Эксперты «Лаборатории Касперского» обнаружили, что с середины 2024 года и по сей день российские организации атакует группа хактивистов BO Team. С атаками BO Team столкнулись десятки российских организаций из госсектора, а также из сфер ИТ, телекоммуникаций, производства.
Для получения первоначального доступа к системам потенциальных жертв злоумышленники используют целевой фишинг и тщательно продуманные схемы социальной инженерии, рассказывают исследователи.
BO Team также известна под названиями Black Owl, Lifting Zmiy и Hoody Hyena. Впервые группа заявила о себе в начале 2024 года через свой Telegram-канал.
В основном она занимается уничтожением ИТ-инфраструктуры жертвы, а в некоторых случаях шифрованием данных и вымогательством. То есть злоумышленники ориентированы как на максимальное нанесение ущерба атакованной организации, так и на извлечение финансовой выгоды. Среди основных мишеней злоумышленников — госсектор и крупные предприятия.
Для получения первоначального доступа хакеры используют фишинговые рассылки с вредоносными вложениями. Если открыть прикрепленный к письму файл, запускается цепочка компрометации. В результате в системе жертвы выполняется один из распространенных бэкдоров: DarkGate, BrockenDoor или Remcos.
При этом фишинг сопровождается тщательно спланированной кампанией социальной инженерии. Так, в некоторых случаях группировка маскируется под неназванную реальную организацию, которая специализируется на автоматизации технологических процессов. Эта компания выбрана не случайно: ее род деятельности создает правдоподобный контекст для обращения к потенциальным жертвам в государственном, технологическом и энергетическом секторах.
Для отвлечения внимания жертв некоторые вредоносные вложения, приводящие к запуску бэкдора, не только инициируют загрузку малвари, но и открывают документ-приманку. Так, в одном из случаев использовался PDF-файл, имитирующий сопроводительное письмо от поддельной организации. Документ якобы содержал детали коммерческого предложения, что создавало иллюзию легитимности происходящего.
Параллельно образец из вложения открывал в браузере страницу одного из популярных онлайн-сервисов по проверке контрагентов. Сайт содержал информацию о реально существующей компании, под которую маскировались злоумышленники. Таким образом хакеры усиливали доверие к своей рассылке: это могло снизить уровень настороженности у жертвы и помогало успешно завершить начальный этап атаки.

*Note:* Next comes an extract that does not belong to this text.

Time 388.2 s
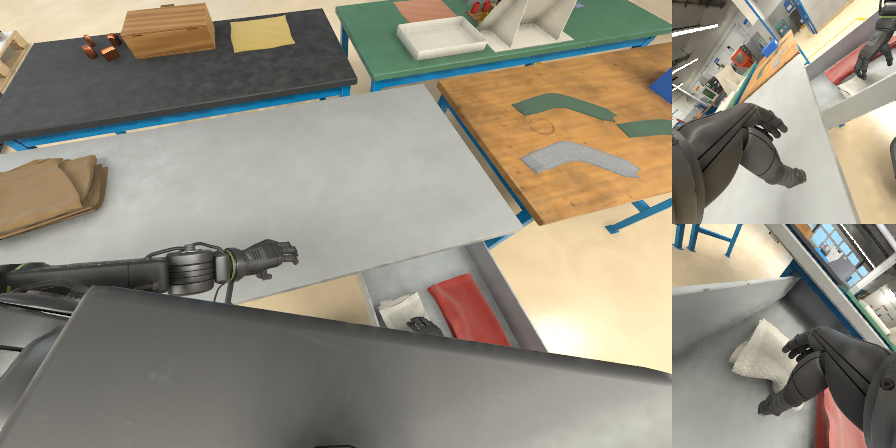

После получения первоначального доступа к целевым системам злоумышленники полагаются в развитии атаки на использование техники Living off the Land (LotL), то есть используют встроенные средства ОС Windows. Они маскируют свои инструменты и процедуры под легитимное ПО, присваивая вредоносным компонентам имена, схожие с системными или общеизвестными исполняемыми файлами.
Для обеспечения постоянного доступа к скомпрометированной инфраструктуре BO Team применяет ряд техник, одна из которых — создание запланированных задач в Windows. Для повышения привилегий злоумышленники используют ранее скомпрометированные учетные записи, принадлежащие штатным сотрудникам организации.
После компрометации целевых систем хакеры уничтожают резервные копии файлов и виртуальную инфраструктуру компании, а также удаляет данные с хостов с помощью утилиты SDelete. Эксперты предупреждают, что в отдельных случаях злоумышленники дополнительно используют шифровальщик Babuk, чтобы потребовать от жертвы выкуп. Сборки созданы с помощью оригинального билдера Babuk, утекшего в открытый доступ в 2021 году.
Про некоторые из своих атак BO Team сообщает в своем Telegram-канале, что, по словам исследователей, служит как элементом психологического давления на жертв, так и способом самопозиционирования в медиапространстве, характерным для хактивистских группировок.
«Мы относим BO Team к проукраинскому кластеру, однако в ходе анализа мы не выявили прямых технических признаков координации действий или совместного использования инструментов с другими группировками. Деятельность BO Team характеризуется высокой степенью автономности и применением уникальных, нехарактерных для остальных участников кластера инструментов и техник. Мы относим группу к кластеру преимущественно из-за общей идейной направленности их операций», — заключают исследователи.